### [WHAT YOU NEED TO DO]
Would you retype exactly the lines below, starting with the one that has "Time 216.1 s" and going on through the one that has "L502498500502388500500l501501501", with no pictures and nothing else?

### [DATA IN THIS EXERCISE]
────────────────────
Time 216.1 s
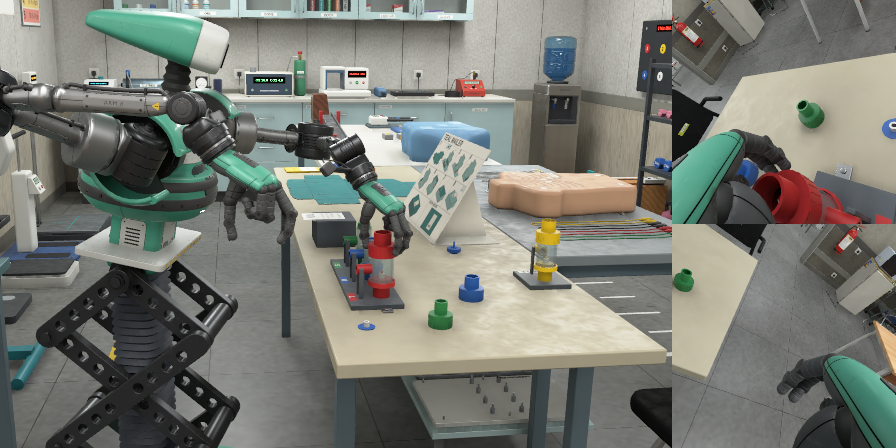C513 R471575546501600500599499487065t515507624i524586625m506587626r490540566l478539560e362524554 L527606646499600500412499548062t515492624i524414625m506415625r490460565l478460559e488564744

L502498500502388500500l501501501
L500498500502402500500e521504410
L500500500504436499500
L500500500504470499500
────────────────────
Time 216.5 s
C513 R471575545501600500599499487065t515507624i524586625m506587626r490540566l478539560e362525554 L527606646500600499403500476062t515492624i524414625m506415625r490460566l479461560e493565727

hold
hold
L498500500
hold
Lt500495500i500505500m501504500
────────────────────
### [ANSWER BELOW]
Time 216.1 s
C513 R471575546501600500599499487065t515507624i524586625m506587626r490540566l478539560e362524554 L527606646499600500412499548062t515492624i524414625m506415625r490460565l478460559e488564744

L502498500502388500500l501501501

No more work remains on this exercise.